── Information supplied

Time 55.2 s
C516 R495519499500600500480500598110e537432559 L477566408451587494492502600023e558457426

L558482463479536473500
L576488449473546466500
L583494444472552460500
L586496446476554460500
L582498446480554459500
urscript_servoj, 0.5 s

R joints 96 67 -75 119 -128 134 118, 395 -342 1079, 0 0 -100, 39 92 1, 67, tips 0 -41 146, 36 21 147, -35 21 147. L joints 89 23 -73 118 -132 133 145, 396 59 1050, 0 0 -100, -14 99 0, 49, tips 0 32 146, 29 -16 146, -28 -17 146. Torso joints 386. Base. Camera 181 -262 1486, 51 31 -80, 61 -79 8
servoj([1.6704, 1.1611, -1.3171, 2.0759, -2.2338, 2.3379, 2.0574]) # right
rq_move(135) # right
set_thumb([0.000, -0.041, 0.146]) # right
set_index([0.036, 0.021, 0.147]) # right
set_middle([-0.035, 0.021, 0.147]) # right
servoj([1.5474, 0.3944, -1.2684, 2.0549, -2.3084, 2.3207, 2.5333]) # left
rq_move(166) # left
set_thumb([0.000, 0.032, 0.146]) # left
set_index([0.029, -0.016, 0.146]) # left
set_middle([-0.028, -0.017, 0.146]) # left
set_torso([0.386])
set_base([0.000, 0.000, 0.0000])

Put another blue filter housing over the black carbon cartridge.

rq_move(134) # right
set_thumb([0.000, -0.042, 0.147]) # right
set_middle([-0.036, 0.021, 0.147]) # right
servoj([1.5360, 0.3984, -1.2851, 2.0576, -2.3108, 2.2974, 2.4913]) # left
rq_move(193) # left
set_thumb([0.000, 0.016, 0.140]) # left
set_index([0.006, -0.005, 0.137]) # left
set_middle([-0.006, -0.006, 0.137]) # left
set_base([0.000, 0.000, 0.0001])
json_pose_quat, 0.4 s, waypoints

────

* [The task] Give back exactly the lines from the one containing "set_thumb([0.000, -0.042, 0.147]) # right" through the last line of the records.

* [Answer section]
set_thumb([0.000, -0.042, 0.147]) # right
set_middle([-0.036, 0.021, 0.147]) # right
servoj([1.5360, 0.3984, -1.2851, 2.0576, -2.3108, 2.2974, 2.4913]) # left
rq_move(193) # left
set_thumb([0.000, 0.016, 0.140]) # left
set_index([0.006, -0.005, 0.137]) # left
set_middle([-0.006, -0.006, 0.137]) # left
set_base([0.000, 0.000, 0.0001])
json_pose_quat, 0.4 s, waypoints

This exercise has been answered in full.